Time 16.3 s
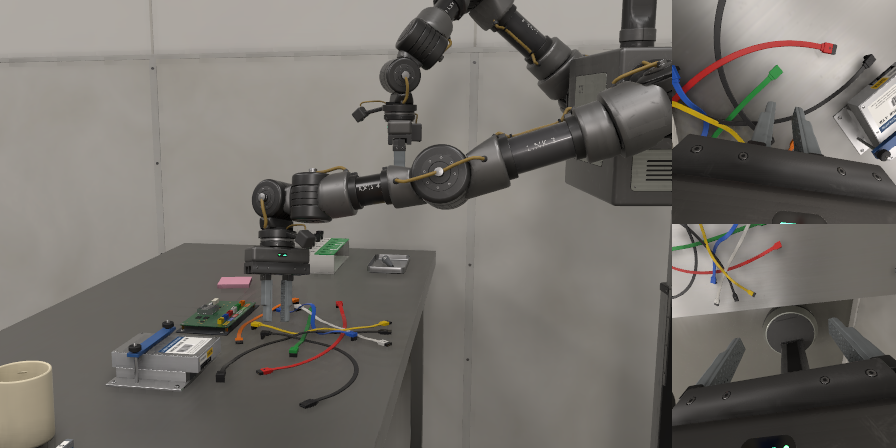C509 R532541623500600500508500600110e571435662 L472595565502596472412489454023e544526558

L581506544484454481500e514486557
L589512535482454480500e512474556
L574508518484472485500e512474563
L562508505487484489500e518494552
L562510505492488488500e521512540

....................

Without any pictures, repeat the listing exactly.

Time 16.3 s
C509 R532541623500600500508500600110e571435662 L472595565502596472412489454023e544526558

L581506544484454481500e514486557
L589512535482454480500e512474556
L574508518484472485500e512474563
L562508505487484489500e518494552
L562510505492488488500e521512540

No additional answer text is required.